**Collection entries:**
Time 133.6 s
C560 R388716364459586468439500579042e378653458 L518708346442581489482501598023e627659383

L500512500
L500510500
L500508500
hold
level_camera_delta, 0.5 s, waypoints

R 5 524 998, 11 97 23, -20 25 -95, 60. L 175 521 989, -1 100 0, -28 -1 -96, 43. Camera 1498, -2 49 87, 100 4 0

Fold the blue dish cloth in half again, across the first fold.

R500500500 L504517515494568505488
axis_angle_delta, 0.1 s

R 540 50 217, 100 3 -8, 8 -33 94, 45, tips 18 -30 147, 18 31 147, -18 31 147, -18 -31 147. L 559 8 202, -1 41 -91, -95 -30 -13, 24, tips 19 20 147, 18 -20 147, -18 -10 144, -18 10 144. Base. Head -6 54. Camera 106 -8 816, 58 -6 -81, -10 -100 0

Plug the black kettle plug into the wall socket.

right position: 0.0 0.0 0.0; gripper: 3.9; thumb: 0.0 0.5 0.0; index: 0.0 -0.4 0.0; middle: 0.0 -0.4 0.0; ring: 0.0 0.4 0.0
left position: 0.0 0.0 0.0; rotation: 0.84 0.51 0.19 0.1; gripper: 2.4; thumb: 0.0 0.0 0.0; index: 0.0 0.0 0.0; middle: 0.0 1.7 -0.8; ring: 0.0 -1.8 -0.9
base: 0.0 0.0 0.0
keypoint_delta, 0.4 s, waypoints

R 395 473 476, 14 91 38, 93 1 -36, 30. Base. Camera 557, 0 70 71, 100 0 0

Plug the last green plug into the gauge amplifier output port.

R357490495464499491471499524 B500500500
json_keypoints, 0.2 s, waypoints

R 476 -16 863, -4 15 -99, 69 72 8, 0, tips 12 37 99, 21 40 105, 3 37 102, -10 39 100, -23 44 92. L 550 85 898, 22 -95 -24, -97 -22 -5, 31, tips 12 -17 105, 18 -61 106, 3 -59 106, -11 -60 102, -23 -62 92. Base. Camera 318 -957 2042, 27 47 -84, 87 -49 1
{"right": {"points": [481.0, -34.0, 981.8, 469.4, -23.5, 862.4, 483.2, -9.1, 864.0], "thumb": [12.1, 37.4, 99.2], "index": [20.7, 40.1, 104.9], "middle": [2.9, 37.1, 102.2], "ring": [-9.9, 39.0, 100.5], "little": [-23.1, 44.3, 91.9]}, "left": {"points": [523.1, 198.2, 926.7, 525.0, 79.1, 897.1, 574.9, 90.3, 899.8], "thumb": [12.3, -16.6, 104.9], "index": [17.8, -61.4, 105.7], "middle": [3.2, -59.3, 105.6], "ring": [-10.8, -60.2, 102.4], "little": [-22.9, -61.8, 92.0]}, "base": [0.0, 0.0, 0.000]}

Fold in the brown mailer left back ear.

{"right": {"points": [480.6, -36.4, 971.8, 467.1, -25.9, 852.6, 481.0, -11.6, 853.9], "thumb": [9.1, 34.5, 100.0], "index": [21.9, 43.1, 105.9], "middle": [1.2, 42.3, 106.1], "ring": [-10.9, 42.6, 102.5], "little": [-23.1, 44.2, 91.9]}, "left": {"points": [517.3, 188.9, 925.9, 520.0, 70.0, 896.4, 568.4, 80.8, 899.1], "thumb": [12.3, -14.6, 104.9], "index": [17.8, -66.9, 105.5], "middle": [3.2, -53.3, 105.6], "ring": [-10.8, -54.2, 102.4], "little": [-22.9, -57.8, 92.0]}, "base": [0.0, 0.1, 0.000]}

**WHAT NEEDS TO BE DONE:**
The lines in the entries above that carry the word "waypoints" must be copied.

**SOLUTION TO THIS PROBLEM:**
level_camera_delta, 0.5 s, waypoints
keypoint_delta, 0.4 s, waypoints
json_keypoints, 0.2 s, waypoints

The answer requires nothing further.